Last modified: 2018-03-17 08:38:35 UTC
SoupAuthDomain blocks all html links escaped, unescaped and utf with escape characters (even 'space' or any not English letter). Ex.SoupAuthDomain's path: "/" : https://192.168.1.10:1234/0/A%20B/ https://192.168.1.10:1234/0/A B/ http://192.168.1.10:1234/0/%CE%B5%CE%BB%CE%BB%CE%B1%CE%B4%CE%B1/ http://192.168.1.10:1234/0/ελλαδα/ ... Any of them work! even fully escaped links. Looks like uri.path is coming to SoupAuthDomain already unescaped and SoupAuthDomain doesn't understand if uri path covers SoupAuthDomain's path (EVEN "/" path doesn't work which means any links must be covered!!!) BTW without authorization both HTTP and HTTPS work well and support utf-8, escaped and not links. Maybe here is a method to fix/avoid it? I don't want to make a dictonary or db to make ascii links only. Thank you!
I have calculated it for digest auth. Looks like when server checks the digest response it's not using the uri from the request Digest in the 'Authorization' header! *WIKIPEDIA:* HA1=MD5(username:realm:password) HA2=MD5(method:digestURI) If the qop directive's value is "auth-int", then HA2 is HA2=MD5(method:digestURI:MD5(entityBody)) response=MD5(HA1:nonce:nonceCount:cnonce:qop:HA2) IF YOU WILL PICK URI FROM DIGEST ALL SHOULD WORK WELL! Basic authentication should work bcs it doesn't use uri in the encoding.
To be honest I don't understand what you're trying to say. Would you mind trying to be more clear in what you're explaining? Is this a problem with the server or the client-side of digest authentication? What exactly the problem is? Do you have a test case that can be used to test this?

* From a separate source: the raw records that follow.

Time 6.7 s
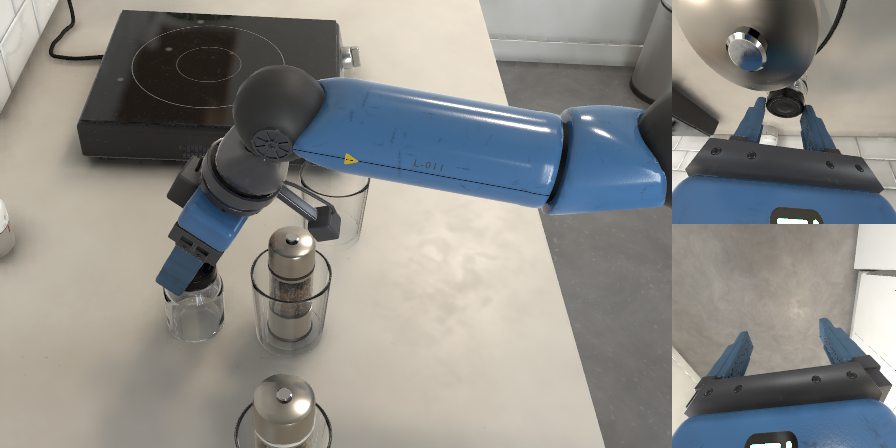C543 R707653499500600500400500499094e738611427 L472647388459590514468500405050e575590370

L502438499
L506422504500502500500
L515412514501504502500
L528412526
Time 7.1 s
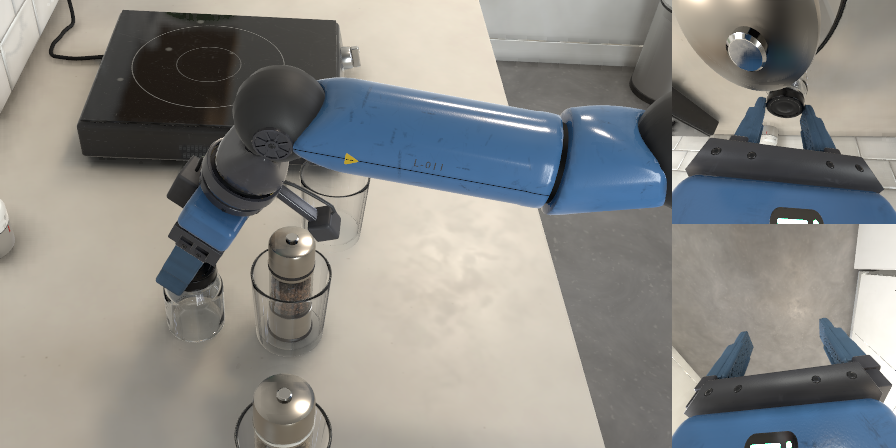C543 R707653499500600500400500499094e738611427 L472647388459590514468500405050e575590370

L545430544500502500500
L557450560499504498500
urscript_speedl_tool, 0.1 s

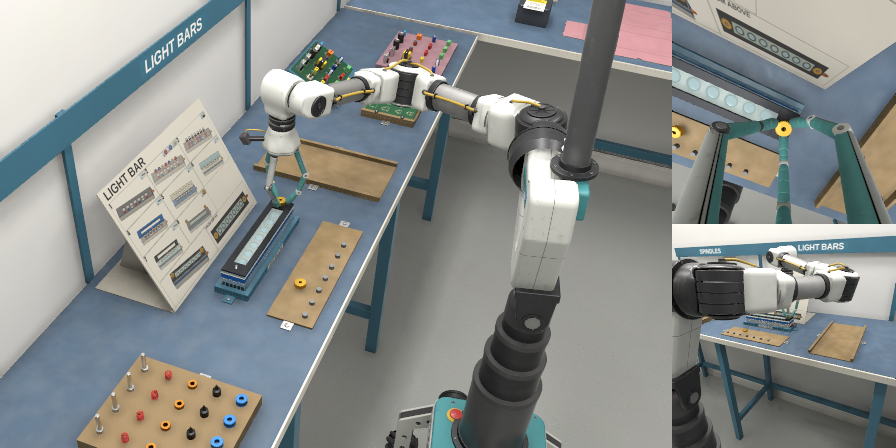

> Looks like when server checks the digest response it's not using the uri from the request Digest in the 'Authorization' header! > IF YOU WILL PICK URI FROM DIGEST ALL SHOULD WORK WELL! FWIW, if you're talking about server-side digest authentication, I see that there is a check to see whether the URI in the Digest headers is the same as the URI in the SoupMessage (soup-auth-domain-digest.c, check_hex_urp()): req_uri = soup_message_get_uri (msg); dig_uri = soup_uri_new (uri); if (dig_uri) { if (!soup_uri_equal (dig_uri, req_uri)) { soup_uri_free (dig_uri); return FALSE; } soup_uri_free (dig_uri); If the URI is not the same, then the authentication is rejected. Is this what you say is causing issues?
(In reply to Claudio Saavedra from comment #2) > To be honest I don't understand what you're trying to say. Would you mind > trying to be more clear in what you're explaining? Is this a problem with > the server or the client-side of digest authentication? What exactly the > problem is? Do you have a test case that can be used to test this? I'm sorry for not clear explanation. It's a server side problem. (In reply to Claudio Saavedra from comment #3) > > Looks like when server checks the digest response it's not using the uri from the request Digest in the 'Authorization' header! > > > IF YOU WILL PICK URI FROM DIGEST ALL SHOULD WORK WELL! > > FWIW, if you're talking about server-side digest authentication, I see that > there is a check to see whether the URI in the Digest headers is the same as > the URI in the SoupMessage (soup-auth-domain-digest.c, check_hex_urp()): > > req_uri = soup_message_get_uri (msg); > dig_uri = soup_uri_new (uri); > if (dig_uri) { > if (!soup_uri_equal (dig_uri, req_uri)) { > soup_uri_free (dig_uri); > return FALSE; > } > soup_uri_free (dig_uri); > > If the URI is not the same, then the authentication is rejected. Is this > what you say is causing issues? Looks like all modern browsers (Firefox, Chrome tested) are always using 'escaped' uri paths in the digest auth. Maybe I have been escaping not in the same way on server side, I don't know but actually I'm trying to use just utf-8 encoding for uris by default and this works well everywhere including even China but not with Soup Digest Auth. For temporary fix I made a filter hook to manual checking if it was rejected through manual recalculating respond token from the digest. I'm not sure about this checking of uris in the digest bcs here is other protection methods in the digest: dynamic client cnonce counter - nc and uri encoded in response throgh the ha2. Later I could play with libsoup in jhbuild... Do you want me patch it? :)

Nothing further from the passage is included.